去年とは比べ物にならないほどのハイペースで執筆が進んでいます。まもなく第二章が終了し、全体で言うと約1/3が終わったことになりますね。
ただ何というか、最近文章のレベルが上がっていない気がします。以前であれば書けば書いただけ上手くなっているという実感があったのですが、早くも能力打ち止めなのでしょうか?それどころか、過去作品を読んで文体の悪さが気にならなくなっている、とまでは言いませんが、修正すべき箇所自体は見つかりながらも上手い言い回しが見つからなかったりという危惧すべき事態。
例えば、ゴーストやらSK時代の文体の最大の欠点は擬音の使い方で、文章だけで勝負すべき小説においては使うべきではないとある方に言われ、尚且つ本でも読んだことがあるので今でこそほとんどと言っていいほど使っていませんが、あの頃はがんがんに使っていました。やはり文章が幼稚且つ汚らしく見えます。
最近の文章の特徴は地の文が多いということ。それも改行するまでが長いというか句点までが長いというか。一つの区切りまで一行の40文字を軽く越え、段落も多いときは10行以上改行なしということがあります。
改行のタイミングは小学生時代にやった気がするというおぼろげな記憶が頼りという最悪な状況なのですが、以前までの自分であればあまり気にしないことでした。どちらかと言うと改行の多い文章の方が読みやすいと思います。一つの段落が長ければ長いほど1ページに収まる文字数が増えるという相対的なものだけでなく、一息に読みきる量が増えるにつれて自身の頭の中での反芻が難解になるという事象がその原因です。

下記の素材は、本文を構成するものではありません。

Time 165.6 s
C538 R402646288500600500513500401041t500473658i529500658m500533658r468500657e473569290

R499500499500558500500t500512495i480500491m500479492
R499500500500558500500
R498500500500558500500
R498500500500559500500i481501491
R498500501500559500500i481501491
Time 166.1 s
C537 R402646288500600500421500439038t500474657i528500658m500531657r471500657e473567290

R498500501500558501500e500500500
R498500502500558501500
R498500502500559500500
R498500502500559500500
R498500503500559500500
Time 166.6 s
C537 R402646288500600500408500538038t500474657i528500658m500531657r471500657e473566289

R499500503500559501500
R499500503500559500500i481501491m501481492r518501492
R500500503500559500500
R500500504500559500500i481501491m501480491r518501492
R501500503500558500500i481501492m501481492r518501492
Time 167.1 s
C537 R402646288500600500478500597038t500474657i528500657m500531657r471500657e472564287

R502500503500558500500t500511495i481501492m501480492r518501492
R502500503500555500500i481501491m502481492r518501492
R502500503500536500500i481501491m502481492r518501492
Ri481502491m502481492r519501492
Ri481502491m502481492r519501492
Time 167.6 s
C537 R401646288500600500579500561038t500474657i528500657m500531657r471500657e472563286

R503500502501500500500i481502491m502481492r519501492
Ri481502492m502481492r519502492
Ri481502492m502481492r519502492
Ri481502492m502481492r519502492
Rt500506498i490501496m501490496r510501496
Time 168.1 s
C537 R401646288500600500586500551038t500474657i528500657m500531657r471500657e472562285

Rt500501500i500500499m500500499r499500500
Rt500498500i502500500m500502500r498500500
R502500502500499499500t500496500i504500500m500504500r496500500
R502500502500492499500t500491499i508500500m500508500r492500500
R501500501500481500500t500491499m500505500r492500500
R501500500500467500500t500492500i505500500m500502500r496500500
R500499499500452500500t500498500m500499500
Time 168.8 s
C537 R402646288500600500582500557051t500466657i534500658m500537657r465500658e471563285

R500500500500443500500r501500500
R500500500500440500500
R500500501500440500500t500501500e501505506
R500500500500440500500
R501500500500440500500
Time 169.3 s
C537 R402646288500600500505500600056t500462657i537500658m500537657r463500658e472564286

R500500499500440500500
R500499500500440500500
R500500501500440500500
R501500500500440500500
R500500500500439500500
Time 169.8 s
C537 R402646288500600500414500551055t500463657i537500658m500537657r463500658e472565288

イメージが湧かなければ英語の授業を思い出してみてください。一つのパラグラフが短ければ翻訳も簡単ですが、接続詞や関係詞、カンマ等で区切られ、ピリオドまでが長い文章、それほど得手でなければたったの2行程度でも苦痛になる読解量となるでしょう。
もう一つは自己の理論や物語独自の理論体系が多くなったということ。誰しも文章を読む際は自身にある基礎的な知識を元に読みます。その中に無いものが多ければ理解するまでに時間がかかるのは当然です。それが専門外の知識であれば尚のこと。単純な心理描写や情景描写だけでなく、特殊な理論が文中に組み立てられているので、先の通り、自然と地の文が増えていくわけですね。
苦手な人には決して合わない内容になってしまうと思いますが、それを理解し、作者と同じように理論自体の面白さに目覚めた人には楽しめるのではないかと思っています。それらの不備を指摘するくらいの勢いでかかってきてもらいたいというのは少し可笑しいですかね。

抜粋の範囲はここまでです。